Kurdish women have contributed the most. They have served ably in militias in northern Syria and suffered horrific deaths upon capture by ISIL. One Kurdish woman, Mayssa Abdo, was a local commander in the defense of Kobane – the site of ISIL’s first defeat. Another woman, Arin Mirkan, detonated a bomb concealed on her person, killing a number of ISIL fighters.
Historically, war service has led to the extension of rights. Max Weber noted long ago, “The basis of democratization is everywhere purely military in character” (General Economic History, p. 24). The process goes back to ancient times but a more recent example can be found during the Vietnam War, when the right to vote was extended to eighteen-year-olds who were subject to conscription. Some of them, men and women, served in the war. Governments in Kurdish lands are extending rights to women for the first time and women throughout the region are taking note. (See “Kurdish women fight for equality in Syria,” Reuters, 22 Jan 2014.)

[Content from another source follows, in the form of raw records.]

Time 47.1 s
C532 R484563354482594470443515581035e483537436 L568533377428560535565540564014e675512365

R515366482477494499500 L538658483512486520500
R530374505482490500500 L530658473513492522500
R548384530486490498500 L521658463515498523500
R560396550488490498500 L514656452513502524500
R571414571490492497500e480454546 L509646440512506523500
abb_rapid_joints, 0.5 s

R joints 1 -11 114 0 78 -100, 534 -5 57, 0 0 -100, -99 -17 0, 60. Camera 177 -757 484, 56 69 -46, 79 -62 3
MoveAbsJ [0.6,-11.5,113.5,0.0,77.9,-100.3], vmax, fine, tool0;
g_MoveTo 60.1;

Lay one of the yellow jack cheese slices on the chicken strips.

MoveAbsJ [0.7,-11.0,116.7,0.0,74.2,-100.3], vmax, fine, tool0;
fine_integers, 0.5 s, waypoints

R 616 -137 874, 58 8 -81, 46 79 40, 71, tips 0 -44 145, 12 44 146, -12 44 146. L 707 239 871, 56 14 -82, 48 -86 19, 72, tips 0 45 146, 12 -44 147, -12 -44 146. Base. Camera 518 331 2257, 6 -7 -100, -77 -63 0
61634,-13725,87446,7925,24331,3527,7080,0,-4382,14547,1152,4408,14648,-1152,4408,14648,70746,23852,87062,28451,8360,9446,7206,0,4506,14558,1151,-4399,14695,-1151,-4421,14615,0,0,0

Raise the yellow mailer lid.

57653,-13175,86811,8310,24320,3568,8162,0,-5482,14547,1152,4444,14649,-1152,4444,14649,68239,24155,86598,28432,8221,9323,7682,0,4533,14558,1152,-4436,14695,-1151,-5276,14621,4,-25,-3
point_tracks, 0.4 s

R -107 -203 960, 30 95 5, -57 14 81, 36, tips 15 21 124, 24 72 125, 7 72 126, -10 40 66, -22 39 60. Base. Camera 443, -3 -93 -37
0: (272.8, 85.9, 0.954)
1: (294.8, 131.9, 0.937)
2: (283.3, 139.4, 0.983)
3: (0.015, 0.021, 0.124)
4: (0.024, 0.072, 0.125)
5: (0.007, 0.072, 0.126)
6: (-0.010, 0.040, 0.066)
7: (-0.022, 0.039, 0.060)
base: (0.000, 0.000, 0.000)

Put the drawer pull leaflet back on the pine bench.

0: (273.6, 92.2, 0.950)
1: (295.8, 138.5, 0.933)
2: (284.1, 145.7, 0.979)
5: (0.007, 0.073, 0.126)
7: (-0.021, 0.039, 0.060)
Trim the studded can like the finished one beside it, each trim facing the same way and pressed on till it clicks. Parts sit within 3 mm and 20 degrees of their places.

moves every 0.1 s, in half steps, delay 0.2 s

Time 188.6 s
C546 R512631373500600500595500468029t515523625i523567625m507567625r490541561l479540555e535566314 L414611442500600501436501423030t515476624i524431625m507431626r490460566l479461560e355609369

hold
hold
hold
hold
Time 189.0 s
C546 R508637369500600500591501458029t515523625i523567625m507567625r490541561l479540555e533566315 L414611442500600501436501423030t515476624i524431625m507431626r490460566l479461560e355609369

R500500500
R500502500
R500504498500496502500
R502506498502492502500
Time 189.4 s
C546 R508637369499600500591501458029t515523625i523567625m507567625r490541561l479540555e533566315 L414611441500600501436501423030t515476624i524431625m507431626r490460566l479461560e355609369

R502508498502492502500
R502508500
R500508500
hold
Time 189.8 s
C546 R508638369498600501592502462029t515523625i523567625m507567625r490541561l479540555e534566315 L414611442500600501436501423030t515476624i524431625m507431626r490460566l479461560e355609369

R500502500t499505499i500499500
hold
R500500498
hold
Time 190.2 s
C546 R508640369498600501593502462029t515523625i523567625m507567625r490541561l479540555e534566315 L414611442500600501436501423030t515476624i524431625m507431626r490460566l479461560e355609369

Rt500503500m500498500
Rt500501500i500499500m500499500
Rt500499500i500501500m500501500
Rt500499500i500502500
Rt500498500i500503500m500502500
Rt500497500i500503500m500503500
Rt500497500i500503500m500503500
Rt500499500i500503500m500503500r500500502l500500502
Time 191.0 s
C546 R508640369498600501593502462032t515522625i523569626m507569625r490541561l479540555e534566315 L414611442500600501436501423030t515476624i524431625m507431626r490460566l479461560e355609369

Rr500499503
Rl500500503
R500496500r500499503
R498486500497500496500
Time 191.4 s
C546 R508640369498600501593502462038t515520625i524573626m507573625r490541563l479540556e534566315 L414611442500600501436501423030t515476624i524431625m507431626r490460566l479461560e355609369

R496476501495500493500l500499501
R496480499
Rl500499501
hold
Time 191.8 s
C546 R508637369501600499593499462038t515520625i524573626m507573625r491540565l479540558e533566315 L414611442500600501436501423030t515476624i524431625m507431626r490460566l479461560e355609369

Western influences in Afghanistan
After ousting the Taliban in 2001, the occupying powers made every effort to extend rights and opportunities to women. They now serve in the state, army, security forces; they own shops and other businesses. Perhaps most significantly, girls attend school, though for this they are subject to attack.
Western policy may have been driven by more than the occupying powers’ social beliefs. The rise of independent women may make it more difficult for the Taliban to re-exert control in areas outside their homelands in the Pashtun south and east. The Taliban ensure that traditional strictures still prevail there, and much of the south and east will remain under their control as part of any peace deal.
The accomplishments of Afghan women nonetheless are being seen around the Islamic world, at least in urban areas. However, the example is unlikely to spread into the surrounding areas of Pakistan, Uzbekistan, and Tajikistan where traditional patterns will remain strong.
Internecine war
From the perspectives of urban areas and battlefields and refugee camps, women face the consequences of warfare. The killing has lost any relation to military necessity and become slaughter for its own sake, though it is based on the apocalyptic passages in the Quran and hadiths. In war zones, women face far more oppression than elsewhere. They are sold, raped, and murdered.
Some women, however, make efforts to take part in Islamist movements; they take up arms or strap on belt bombs or flee their homes to be the wives of jihadis. Other women see this effort to restore greatness as only bringing ruin to the region, profounder oppression for all, and grave danger to themselves and their children. (See “The tragedy giving hope to Syria’s women,” BBC, 5 July 2015.)
They ask what they owe to an aberrant interpretation of their religion, to the men who teach it, and to the leaders who are failing to fight it. Such is the view from urban areas and battlefields and refugee camps across the Islamic world, and it will benefit a region on the verge of self-immolation in the name of an apocalyptic vision.